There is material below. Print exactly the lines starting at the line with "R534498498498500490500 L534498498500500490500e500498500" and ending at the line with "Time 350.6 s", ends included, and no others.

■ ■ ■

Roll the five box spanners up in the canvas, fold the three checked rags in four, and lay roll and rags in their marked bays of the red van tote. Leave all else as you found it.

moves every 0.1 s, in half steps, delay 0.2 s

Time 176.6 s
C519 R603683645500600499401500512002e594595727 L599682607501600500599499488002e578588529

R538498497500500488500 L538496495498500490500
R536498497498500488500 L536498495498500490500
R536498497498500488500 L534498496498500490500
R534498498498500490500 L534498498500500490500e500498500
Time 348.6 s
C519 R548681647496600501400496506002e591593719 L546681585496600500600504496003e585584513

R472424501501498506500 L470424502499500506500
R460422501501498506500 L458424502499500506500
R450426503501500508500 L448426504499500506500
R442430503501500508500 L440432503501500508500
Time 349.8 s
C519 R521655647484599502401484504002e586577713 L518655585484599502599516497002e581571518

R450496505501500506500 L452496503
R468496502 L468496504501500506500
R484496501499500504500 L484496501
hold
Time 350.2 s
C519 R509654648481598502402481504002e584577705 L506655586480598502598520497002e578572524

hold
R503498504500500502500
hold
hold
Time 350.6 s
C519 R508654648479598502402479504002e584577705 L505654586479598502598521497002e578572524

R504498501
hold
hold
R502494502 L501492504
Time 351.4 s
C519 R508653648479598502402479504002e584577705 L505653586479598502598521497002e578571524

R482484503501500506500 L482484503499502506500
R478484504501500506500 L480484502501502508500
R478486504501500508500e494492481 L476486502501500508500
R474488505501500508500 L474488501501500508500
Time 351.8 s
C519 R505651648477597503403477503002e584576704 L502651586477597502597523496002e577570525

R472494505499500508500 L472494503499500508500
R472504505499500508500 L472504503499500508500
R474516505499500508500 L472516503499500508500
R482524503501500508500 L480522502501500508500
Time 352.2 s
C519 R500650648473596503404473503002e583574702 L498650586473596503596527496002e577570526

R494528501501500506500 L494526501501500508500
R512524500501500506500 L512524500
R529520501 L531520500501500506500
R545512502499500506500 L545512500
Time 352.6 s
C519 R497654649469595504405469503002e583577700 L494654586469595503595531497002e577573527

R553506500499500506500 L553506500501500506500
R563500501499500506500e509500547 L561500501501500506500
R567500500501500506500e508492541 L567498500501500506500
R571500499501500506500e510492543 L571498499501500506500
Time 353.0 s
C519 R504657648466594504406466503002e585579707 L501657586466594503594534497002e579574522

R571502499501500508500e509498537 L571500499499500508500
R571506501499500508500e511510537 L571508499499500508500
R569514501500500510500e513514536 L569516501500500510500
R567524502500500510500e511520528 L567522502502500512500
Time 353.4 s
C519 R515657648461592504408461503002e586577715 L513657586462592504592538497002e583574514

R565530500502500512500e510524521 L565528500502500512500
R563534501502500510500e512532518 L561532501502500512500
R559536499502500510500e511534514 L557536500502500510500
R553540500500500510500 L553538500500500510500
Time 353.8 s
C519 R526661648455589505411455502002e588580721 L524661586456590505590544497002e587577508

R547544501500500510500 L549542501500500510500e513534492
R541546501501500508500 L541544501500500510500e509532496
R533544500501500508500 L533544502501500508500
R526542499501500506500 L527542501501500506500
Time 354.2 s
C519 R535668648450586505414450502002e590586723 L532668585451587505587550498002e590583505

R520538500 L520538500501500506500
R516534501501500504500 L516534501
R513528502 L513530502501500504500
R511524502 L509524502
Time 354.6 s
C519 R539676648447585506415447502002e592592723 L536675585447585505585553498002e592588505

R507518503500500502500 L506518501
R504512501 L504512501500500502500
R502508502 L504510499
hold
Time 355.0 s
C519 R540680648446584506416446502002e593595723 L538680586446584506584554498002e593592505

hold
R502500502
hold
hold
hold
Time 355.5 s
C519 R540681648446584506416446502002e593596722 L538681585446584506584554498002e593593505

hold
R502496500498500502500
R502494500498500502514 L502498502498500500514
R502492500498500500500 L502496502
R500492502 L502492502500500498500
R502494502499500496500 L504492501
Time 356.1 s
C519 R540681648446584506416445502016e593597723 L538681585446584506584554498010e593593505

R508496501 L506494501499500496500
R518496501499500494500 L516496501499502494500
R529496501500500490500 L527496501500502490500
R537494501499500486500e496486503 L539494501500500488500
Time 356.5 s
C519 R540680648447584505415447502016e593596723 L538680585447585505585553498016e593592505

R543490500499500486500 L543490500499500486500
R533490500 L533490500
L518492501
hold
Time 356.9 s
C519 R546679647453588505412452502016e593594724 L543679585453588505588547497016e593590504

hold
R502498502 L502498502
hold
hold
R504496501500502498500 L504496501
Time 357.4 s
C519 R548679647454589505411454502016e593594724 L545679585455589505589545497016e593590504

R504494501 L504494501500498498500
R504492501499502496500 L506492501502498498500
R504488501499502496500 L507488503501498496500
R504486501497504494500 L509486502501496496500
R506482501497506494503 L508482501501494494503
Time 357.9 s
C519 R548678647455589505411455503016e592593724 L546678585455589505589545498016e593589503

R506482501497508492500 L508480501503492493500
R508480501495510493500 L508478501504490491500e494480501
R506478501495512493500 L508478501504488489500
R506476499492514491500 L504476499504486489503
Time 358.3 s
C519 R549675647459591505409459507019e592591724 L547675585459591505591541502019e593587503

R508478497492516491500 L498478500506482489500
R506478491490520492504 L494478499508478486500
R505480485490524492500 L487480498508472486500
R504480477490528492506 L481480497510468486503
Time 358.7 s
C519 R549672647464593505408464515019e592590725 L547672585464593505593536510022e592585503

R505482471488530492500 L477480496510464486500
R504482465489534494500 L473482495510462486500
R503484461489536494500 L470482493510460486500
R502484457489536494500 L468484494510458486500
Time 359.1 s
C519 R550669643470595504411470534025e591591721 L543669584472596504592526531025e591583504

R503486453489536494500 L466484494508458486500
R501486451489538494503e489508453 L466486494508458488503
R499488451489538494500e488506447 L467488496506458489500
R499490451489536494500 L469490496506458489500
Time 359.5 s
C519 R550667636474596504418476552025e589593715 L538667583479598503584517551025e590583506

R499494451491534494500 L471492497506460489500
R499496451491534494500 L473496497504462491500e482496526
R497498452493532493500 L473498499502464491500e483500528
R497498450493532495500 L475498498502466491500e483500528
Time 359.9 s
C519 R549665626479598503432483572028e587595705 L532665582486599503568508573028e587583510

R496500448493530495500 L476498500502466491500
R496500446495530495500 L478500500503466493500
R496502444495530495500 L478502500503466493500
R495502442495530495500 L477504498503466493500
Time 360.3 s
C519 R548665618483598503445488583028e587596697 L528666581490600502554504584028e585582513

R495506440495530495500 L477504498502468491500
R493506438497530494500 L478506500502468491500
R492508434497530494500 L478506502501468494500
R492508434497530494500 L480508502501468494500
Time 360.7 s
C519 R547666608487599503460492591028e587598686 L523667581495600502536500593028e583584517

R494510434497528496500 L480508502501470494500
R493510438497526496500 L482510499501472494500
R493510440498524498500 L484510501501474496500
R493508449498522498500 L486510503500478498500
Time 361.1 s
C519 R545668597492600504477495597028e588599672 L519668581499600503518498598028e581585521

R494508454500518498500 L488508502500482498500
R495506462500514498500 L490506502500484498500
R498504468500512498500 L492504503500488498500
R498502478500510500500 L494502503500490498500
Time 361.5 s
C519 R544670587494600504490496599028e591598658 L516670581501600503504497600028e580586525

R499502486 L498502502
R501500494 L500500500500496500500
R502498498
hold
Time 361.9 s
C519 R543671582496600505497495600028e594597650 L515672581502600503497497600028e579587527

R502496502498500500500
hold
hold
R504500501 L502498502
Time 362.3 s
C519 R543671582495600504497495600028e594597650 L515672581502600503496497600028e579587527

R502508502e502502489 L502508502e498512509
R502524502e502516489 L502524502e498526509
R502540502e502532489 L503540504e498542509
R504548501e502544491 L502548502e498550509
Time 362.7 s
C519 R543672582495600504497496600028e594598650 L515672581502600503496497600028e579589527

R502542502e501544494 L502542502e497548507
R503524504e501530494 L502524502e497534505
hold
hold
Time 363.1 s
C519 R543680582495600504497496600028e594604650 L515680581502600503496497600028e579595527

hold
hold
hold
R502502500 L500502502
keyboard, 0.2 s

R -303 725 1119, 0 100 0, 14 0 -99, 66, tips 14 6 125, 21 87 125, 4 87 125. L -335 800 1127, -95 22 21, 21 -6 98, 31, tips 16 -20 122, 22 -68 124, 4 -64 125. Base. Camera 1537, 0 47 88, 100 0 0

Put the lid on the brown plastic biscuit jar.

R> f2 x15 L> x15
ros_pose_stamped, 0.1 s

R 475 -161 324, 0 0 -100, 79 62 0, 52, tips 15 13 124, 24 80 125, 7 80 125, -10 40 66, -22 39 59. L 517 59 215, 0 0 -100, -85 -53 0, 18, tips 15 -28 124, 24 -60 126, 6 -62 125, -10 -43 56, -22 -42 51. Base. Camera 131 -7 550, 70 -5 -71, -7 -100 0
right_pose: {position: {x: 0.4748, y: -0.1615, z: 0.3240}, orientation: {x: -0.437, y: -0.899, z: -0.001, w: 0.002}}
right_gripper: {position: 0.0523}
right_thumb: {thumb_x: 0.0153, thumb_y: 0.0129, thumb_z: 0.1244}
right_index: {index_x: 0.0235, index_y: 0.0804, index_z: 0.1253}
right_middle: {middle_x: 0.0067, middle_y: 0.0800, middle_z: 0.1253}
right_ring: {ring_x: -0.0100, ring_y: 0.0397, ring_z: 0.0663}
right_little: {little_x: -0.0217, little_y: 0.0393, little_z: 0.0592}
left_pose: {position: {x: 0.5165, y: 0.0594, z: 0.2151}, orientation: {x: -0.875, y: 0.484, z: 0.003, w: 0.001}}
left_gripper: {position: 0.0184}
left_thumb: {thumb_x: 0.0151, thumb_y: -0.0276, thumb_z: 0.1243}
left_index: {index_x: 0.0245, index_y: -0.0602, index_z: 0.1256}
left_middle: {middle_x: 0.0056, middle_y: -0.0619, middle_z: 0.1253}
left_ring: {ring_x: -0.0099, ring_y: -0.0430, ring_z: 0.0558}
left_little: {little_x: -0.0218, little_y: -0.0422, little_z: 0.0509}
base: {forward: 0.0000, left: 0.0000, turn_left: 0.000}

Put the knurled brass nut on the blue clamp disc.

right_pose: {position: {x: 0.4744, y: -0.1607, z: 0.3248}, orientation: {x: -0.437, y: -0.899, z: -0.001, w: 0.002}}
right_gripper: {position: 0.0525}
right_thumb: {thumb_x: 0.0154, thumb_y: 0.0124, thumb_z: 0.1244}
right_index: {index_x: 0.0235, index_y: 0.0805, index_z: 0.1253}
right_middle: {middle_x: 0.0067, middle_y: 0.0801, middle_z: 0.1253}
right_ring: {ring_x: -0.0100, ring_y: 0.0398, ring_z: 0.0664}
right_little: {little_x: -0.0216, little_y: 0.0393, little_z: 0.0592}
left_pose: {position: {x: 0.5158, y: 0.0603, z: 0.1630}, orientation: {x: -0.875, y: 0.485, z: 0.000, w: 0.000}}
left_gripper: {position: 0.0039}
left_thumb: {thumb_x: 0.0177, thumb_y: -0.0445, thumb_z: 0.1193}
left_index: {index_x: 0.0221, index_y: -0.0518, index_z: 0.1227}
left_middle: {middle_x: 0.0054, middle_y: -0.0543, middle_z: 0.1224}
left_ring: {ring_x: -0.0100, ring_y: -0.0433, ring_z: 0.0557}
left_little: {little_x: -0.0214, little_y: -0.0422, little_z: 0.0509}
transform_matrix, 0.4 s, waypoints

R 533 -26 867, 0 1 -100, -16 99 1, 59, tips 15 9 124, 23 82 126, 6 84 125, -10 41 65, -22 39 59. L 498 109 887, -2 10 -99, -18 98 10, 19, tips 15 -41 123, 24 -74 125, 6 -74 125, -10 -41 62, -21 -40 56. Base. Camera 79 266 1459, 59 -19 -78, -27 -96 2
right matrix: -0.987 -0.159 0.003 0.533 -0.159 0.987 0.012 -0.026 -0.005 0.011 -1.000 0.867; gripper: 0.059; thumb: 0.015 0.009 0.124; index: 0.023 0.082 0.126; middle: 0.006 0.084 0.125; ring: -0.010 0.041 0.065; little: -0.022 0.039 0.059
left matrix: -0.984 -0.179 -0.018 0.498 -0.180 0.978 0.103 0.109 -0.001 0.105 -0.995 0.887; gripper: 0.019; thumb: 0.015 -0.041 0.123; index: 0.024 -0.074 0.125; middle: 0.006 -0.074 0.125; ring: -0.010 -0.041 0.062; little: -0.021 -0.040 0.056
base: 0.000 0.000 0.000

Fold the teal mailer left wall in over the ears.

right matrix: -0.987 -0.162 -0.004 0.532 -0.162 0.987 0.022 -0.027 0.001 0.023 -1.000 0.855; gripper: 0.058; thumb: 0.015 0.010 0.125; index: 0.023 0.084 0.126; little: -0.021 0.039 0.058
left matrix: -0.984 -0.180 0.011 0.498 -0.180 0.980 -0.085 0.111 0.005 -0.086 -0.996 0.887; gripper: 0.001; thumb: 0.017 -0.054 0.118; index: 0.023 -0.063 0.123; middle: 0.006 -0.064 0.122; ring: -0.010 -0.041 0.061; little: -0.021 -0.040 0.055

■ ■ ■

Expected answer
R534498498498500490500 L534498498500500490500e500498500
Time 348.6 s
C519 R548681647496600501400496506002e591593719 L546681585496600500600504496003e585584513

R472424501501498506500 L470424502499500506500
R460422501501498506500 L458424502499500506500
R450426503501500508500 L448426504499500506500
R442430503501500508500 L440432503501500508500
Time 349.8 s
C519 R521655647484599502401484504002e586577713 L518655585484599502599516497002e581571518

R450496505501500506500 L452496503
R468496502 L468496504501500506500
R484496501499500504500 L484496501
hold
Time 350.2 s
C519 R509654648481598502402481504002e584577705 L506655586480598502598520497002e578572524

hold
R503498504500500502500
hold
hold
Time 350.6 s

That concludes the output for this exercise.